0

Hello folks & fellow developers,

I am working on an Oracle DB and have some XML data stored in blob format, The XML has:

a) a formula (eg. %1 - %2 , or %2||'-'||%1)

b) a delimited list of variables that fit into the formula (eg. SALE_Q1| SALE_Q2 or YEAR| MONTH)

I have managed to pull this data into 2 different columns (can be merged into 1 column if needed too) and what I need to do is get the output column as a superimposition of the variables onto the placeholders.

(eg. SALE_Q1 - SALE_Q2 , or MONTH||'-'||YEAR)

there are also a few caveats to this like:

  1. I don't know how many variables will each formula have and,
  2. the variables will not always be used in the formula in the same order as the delimited list (see eg.2)

we can consider the data coming from a query like: SELECT formula || ', ' || columns_used FROM data_table; for the input string and the output i am currently getting is like:

%1||'-'||%2||%3, SITE_NO| SITE_NAME| COUNTRY
0.1 * %1, WIND_RES
%1, TOTAL
CASE WHEN LENGTH(%1) < 8 THEN NULL ELSE TO_DATE(%1,'yyyymmdd')END, MIN_DATE
%1(+)=%3 and %2(+)=%4, ABC| LMN| PQR| XYZ

I am pretty new to SQL and this requirement is going over my head, any help will be highly appreciated. I need an SQL solution as a PL/SQL solution is not feasible in my requirement (this script is going to pull data from one DB and feed it to another repo on a regular basis)

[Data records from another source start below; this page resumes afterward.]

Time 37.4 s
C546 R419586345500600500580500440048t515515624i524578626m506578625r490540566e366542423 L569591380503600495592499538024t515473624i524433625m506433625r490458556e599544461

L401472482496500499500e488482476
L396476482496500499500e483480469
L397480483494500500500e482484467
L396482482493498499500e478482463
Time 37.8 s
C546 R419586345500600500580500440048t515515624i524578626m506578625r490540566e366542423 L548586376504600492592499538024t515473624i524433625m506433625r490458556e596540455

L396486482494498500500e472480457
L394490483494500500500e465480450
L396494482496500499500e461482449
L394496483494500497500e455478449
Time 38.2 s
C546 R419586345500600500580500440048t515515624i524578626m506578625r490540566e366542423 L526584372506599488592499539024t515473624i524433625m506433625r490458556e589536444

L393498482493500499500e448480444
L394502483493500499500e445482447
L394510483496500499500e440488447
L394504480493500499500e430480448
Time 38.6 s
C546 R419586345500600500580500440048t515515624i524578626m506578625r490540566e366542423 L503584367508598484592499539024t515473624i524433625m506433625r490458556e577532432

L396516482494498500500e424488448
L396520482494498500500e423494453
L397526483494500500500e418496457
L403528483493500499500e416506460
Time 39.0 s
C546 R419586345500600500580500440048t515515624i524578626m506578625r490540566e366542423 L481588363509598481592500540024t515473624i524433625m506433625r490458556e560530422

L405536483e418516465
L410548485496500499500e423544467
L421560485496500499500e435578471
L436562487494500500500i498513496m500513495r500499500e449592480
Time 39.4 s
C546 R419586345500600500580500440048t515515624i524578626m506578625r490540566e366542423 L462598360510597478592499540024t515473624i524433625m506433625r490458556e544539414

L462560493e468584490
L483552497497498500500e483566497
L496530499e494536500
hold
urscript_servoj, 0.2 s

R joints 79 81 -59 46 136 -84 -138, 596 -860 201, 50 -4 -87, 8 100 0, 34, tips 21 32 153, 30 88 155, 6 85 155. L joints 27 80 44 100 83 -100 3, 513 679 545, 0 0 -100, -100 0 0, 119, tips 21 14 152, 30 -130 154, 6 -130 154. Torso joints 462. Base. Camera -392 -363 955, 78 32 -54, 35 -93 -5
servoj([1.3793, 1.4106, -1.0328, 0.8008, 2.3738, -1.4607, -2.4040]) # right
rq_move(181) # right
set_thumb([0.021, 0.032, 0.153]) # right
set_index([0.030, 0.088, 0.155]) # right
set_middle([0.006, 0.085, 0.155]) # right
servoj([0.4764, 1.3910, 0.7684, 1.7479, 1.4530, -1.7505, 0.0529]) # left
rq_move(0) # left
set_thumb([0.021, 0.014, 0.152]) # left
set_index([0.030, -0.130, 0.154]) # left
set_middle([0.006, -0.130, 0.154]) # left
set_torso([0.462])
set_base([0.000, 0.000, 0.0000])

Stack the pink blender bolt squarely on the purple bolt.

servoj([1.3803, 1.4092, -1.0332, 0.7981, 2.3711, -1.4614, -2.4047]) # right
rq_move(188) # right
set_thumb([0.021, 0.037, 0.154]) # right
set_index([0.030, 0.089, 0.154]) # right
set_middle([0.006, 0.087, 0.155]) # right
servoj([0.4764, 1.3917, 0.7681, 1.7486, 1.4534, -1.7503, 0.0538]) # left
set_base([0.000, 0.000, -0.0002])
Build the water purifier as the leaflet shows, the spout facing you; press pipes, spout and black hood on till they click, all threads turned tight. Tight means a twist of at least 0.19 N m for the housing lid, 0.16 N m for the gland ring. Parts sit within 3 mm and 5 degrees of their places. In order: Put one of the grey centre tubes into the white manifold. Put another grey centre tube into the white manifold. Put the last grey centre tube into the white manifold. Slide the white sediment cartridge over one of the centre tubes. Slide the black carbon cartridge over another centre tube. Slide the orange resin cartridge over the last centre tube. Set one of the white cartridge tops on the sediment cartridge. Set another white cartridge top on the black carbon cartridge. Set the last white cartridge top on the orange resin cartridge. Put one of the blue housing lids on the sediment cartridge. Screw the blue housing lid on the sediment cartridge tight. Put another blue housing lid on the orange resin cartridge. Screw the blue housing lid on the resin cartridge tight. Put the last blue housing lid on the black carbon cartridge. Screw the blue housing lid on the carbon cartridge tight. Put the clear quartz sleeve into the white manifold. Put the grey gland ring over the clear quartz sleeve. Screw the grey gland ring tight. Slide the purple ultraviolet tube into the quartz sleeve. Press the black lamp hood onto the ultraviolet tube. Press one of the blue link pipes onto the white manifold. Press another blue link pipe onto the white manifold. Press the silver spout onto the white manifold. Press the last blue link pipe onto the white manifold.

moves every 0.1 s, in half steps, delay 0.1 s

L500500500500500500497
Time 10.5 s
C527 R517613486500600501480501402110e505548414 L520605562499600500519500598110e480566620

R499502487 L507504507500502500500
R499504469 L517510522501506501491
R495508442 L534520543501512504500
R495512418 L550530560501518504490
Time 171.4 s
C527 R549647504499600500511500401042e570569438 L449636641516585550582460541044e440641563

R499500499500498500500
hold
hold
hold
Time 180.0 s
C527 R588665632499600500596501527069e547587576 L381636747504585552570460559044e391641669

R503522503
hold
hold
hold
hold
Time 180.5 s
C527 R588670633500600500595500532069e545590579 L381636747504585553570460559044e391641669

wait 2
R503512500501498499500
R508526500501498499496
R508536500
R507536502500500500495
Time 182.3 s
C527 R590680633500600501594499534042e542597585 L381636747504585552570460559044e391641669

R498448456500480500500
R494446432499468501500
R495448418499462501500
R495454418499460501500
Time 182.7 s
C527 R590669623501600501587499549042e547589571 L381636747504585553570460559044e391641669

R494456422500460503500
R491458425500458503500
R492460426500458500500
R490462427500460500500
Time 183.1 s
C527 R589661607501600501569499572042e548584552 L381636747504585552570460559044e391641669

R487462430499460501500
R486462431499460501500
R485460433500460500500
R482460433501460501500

I have seen some articles on XML table, model, or recursive regexp but I am not sure how I can use these. I have also seen this question on StackOverflow but my requirement is a little different from that and is a bit trickier as well. getting the formula string and the variables into the same string for processing like that question is also a plausible route. Any solution that can be written in an SQL query will be very helpful.

some more examples for your consideration:

"%1||'-'||%2||%3, SITE_NO| SITE_NAME| COUNTRY" => "SITE_NO||'-'||SITE_NAME||COUNTRY"

"0.1 * %1, WIND_RES" => "0.1 * WIND_RES"

"%1, TOTAL" => "TOTAL"

"CASE WHEN LENGTH(%1) < 8 THEN NULL ELSE TO_DATE(%1,'yyyymmdd')END, MIN_DATE" => "CASE WHEN LENGTH(MIN_DATE) < 8 THEN NULL ELSE TO_DATE(MIN_DATE,'yyyymmdd')END"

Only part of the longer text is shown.